The collapse of UK construction giant Carillion is a timely reminder of the role that corporate governance has in ensuring a company’s longevity.
Spiraling debts forced Carillion into compulsory liquidation after three profit warnings in five months. Since then, serious governance concerns have been raised, including the company having paid an increasing dividend over a number of years, while presiding over a pension deficit in excess of £500 billion.
Corporate governance is an ever-evolving beast and the standards which companies are expected to adhere to are moving higher, for good reasons. Even without Carillion’s demise, this was always going to be a particularly hot topic this year, with a number of government-led efforts to catalyse change under way – spanning topics including executive pay, directors’ duties and board composition.
The pending revision of the UK Corporate Governance Code by the Financial Reporting Council (FRC) – which we will be contributing our thoughts to – is a relevant case in point. Mooted revisions include a hardening stance on what constitutes an independent director; ensuring appointments and succession planning at company-management level promote gender, social and ethnic diversity; increased scrutiny over executive remuneration and a greater promotion of a healthy corporate culture.
What’s more, previous exemptions for smaller companies are being removed, such as the requirement for a majority of independent board members. The FRC notes ‘even smaller companies should strive for the highest standards of corporate governance’.
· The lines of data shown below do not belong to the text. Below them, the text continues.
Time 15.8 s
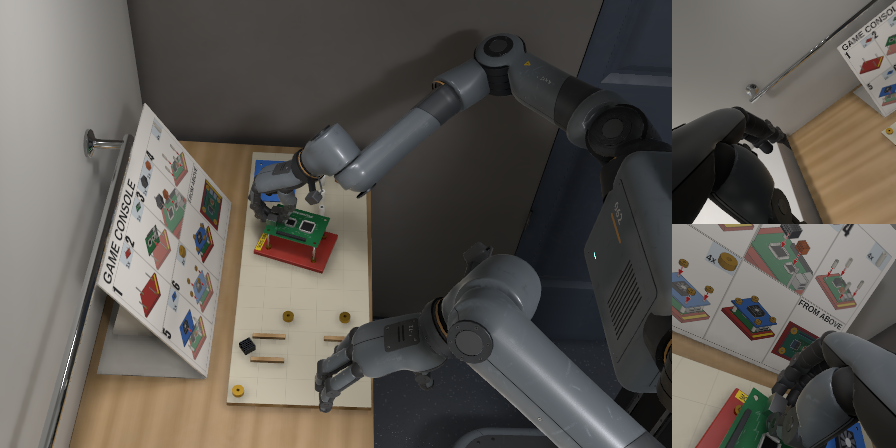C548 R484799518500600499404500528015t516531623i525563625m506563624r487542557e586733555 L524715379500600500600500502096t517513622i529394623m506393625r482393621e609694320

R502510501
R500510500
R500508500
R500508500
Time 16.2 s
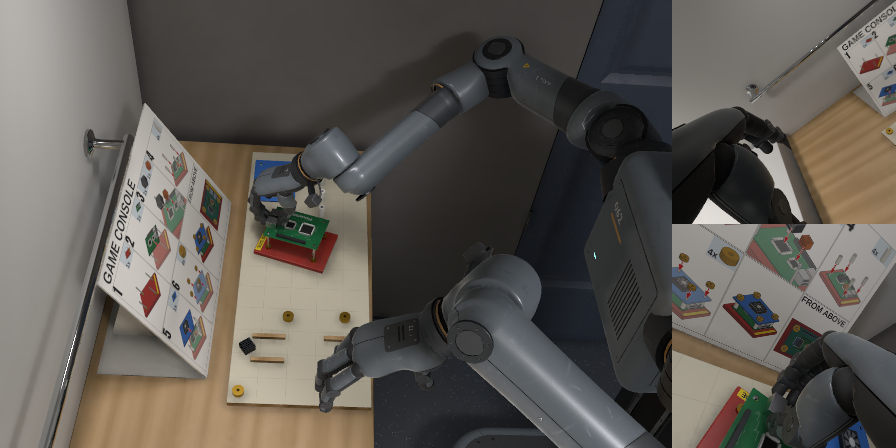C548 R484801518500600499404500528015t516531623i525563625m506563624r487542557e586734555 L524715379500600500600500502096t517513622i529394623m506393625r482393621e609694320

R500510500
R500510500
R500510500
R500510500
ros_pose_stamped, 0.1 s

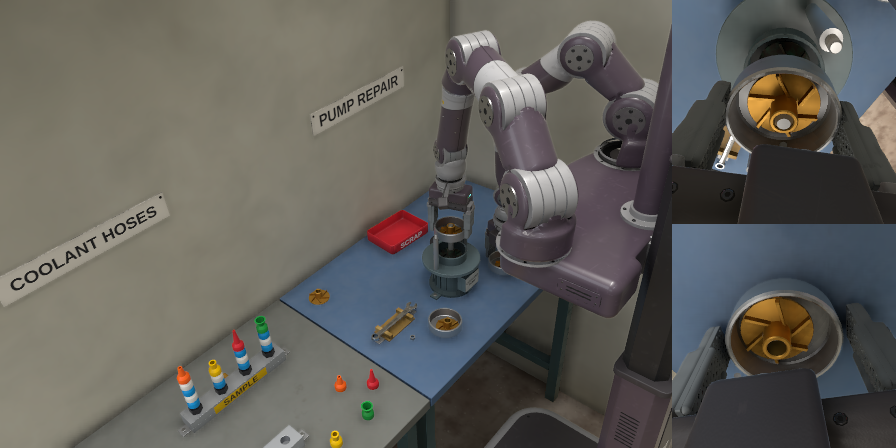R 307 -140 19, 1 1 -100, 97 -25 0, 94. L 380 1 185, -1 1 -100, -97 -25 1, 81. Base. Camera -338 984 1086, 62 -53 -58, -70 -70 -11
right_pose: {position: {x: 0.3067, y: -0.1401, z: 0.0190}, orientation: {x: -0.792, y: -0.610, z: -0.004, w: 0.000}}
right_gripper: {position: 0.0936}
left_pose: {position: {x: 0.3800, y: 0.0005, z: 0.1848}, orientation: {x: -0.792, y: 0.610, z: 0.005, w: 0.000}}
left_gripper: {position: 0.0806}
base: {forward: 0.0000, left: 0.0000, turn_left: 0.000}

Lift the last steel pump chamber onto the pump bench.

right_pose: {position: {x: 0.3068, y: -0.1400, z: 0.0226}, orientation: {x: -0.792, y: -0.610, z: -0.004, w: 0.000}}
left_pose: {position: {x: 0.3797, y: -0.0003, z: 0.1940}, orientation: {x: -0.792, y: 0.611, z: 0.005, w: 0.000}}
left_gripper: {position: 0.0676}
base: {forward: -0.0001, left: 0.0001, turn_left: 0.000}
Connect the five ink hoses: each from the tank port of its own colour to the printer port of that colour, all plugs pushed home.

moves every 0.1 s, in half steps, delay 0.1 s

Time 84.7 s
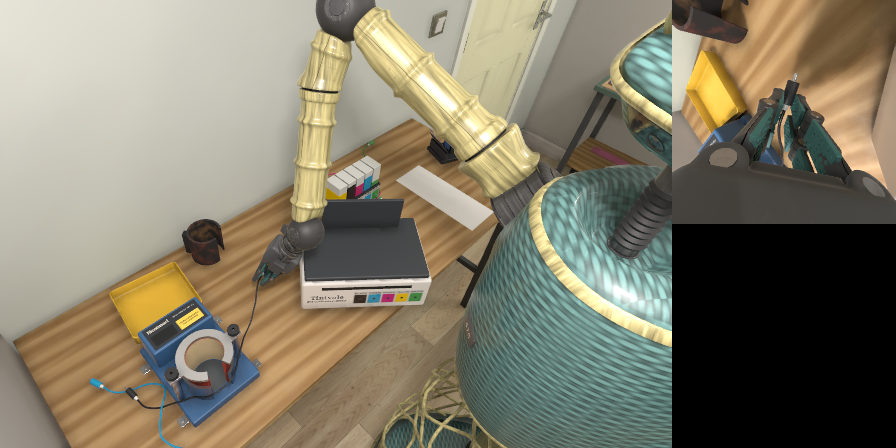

Interestingly, we are seeing many of the same themes in the Monetary Authority of Singapore’s recent proposed revisions to its own code, with emphasis on a more streamlined set of guidelines, more thoughtful application from companies (rather than it being a box-ticking exercise) and tougher recommendations on board independence.
Will these reforms make a difference? We think so, but we caution against viewing them in isolation. They fit into a broader push, involving shareholders and asset managers like ourselves, to promote good governance and more long-term ‘holistic’ thinking. Indeed, this is what we mean when we talk about stewardship.